Optimizing quadratic form with respect to inner positive definite matrix with a trace constraint Let $\{z_i\}_{i=1}^n$ and $\{w_i\}_{i=1}^n$ be two collections of vectors in $\mathbb R^p$. Let $A$ be a real positive definite $p\times p$ matrix, with Cholesky factorization $LL^T$, where $L$ is also $p\times p$.
I want to solve the following optimization:
$$\min_L  F(L) \rightarrow \min_L \sum_{i=1}^p z^T_i LL^T z_i - w^T_i LL^T w_i$$
subject to the constraint
$$\text{tr}(LL^T) = 1.$$
My approach: Lagrange multipliers. I thought that $\frac{d}{dL} \left(zLL^Tz - wLL^Tw\right) = 2(zz^T-ww^T)L$, and $\frac{d}{dL}\text{Tr}(LL^T) = 2L$, but this doesn't seem to lead to a solution.
Edited: Rewrote problem to include a positive semi-definite constraint, via the Cholesky factorization.
 A: Rather than solve for the Cholesky factor directly, find a solution in terms of a less structured matrix, $M$. Let a colon denote the matrix inner product, i.e.
$$\eqalign{
A:B &= {\rm Tr}(AB^T) \cr
M:M &= {\rm Tr}(MM^T) &= \frac{1}{\mu^2} \cr
}$$
Also, for typing convenience let 
$$\eqalign{
 A &= \frac{MM^T}{M:M},\quad\;
 Y &= Y^T = \sum_kz_kz_k^T - w_kw_k^T \cr
}$$
Calculate the gradient of $F$.
$$\eqalign{
 F &= Y:A \cr
dF &= Y:dA \cr 
  &= Y:\Bigg(\frac{dM\,M^T+M\,dM^T}{M:M} - \frac{MM^T\big(dM:M+M:dM\big)}{(M:M)^2}\Bigg) \cr
 &= 2\mu^2\Big(YM-FM\Big):dM \cr
\frac{\partial F}{\partial M}
 &= 2\mu^2\big(YM-FM\big) \cr
}$$
Set the gradient to zero and solve for $M$.
$$\eqalign{
 &YM = F M \cr
}$$
Thus it appears that the columns of $M$ are equal to 
the eigenvector $\{v_k\}$ of $Y$ associated with its minimum eigenvalue $\{\lambda_k\}$, i.e.

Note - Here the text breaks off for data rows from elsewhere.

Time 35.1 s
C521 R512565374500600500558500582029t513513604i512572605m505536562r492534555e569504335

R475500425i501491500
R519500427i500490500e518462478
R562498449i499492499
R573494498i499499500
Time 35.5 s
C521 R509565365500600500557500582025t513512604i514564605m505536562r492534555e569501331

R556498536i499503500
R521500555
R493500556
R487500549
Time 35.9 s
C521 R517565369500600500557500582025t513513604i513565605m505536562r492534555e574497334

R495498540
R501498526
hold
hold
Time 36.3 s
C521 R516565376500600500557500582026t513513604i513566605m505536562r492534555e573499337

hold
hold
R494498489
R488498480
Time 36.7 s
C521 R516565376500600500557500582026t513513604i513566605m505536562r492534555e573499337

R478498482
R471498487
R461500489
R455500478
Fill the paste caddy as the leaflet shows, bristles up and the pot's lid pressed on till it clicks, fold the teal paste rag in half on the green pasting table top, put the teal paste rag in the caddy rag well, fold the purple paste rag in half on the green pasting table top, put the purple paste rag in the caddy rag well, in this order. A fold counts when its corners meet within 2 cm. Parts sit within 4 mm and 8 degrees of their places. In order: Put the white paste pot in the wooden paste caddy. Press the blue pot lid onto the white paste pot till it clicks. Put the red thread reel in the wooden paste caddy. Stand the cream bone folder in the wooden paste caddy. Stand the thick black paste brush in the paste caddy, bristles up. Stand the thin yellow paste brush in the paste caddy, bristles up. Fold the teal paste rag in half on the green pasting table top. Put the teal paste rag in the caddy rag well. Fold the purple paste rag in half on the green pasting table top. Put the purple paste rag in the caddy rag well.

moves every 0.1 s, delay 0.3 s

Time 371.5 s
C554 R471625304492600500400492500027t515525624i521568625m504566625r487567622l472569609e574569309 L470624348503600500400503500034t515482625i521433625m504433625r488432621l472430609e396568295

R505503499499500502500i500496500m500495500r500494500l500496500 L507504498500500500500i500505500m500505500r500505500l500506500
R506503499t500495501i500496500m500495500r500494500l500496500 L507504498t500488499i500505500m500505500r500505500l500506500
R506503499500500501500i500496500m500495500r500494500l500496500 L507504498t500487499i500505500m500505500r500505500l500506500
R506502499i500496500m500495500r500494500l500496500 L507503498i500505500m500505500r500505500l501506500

$$k = \arg\min_j \lambda_j,\quad F = \lambda_k,\quad 
M = (\,v_k\;v_k\;v_k\;\ldots\,) \,=\, v_k{\large\tt 1}^T
$$
Given the solution in terms of $M$, recover a solution in terms of $L$.
$$\eqalign{
L &= {\rm cholesky}\bigg(\frac{MM^T}{M:M}\bigg) \cr
A &= LL^T = \frac{MM^T}{M:M},\quad\quad 
{\rm Tr}(LL^T) = \frac{M:M}{M:M} = 1 \cr
}$$
A: Define the $p\times n$ matrices $Z=[z_1,\dots,z_n]$ and $W=[w_1,\dots,w_n]$ (such that given vectors are respectively their columns). Convince yourself that you can rewrite your optimization problem as
\begin{align}
\min_{A} &<A,ZZ^T-WW^T> \\ &A\geq 0 ~,~<A,I> = 1
\end{align}
where $A\geq 0$ implies $A$ should be positive-semi-definite. Also, for any two symmetric matrices $A,B$, we define $<A,B> = \mathrm{trace}(AB)$. We can define the eigen-decomposition
\begin{align}
A = \sum_{i=1}^{p}\lambda_iu_iu_i^T 
\end{align}
where $u_i$ are the eigen vectors and $\lambda_i$ are the eigen values (of unit-norm). Let $B=ZZ^T-WW^T$. Convince yourselves that your optimization problem of finding $A$ is same as finding pairs $(\lambda_i,u_i)$ in the optimization problem
\begin{align}
\min_{\lambda_i,u_i}&\sum_{i=1}^{p}\lambda_iu_i^TBu_i
\\& \lambda_i\geq 0~,~\forall i
\\& \sum_{i=1}^{p}\lambda_i = 1
\end{align}
From rayleigh-ritz ratio, it follows that for any unit-norm $u_i$, we have that
\begin{align}
u_i^TBu_i\geq \lambda_{min}(B)
\end{align}
and equality is achieved when $u_i$ is the eigen-vector corresponding to $\lambda_{min}(B)$. Thus, it follows that 
\begin{align}A = uu^T
\end{align} where $u$ is the eigen-vector corresponding to smallest eigenvalue of $B$.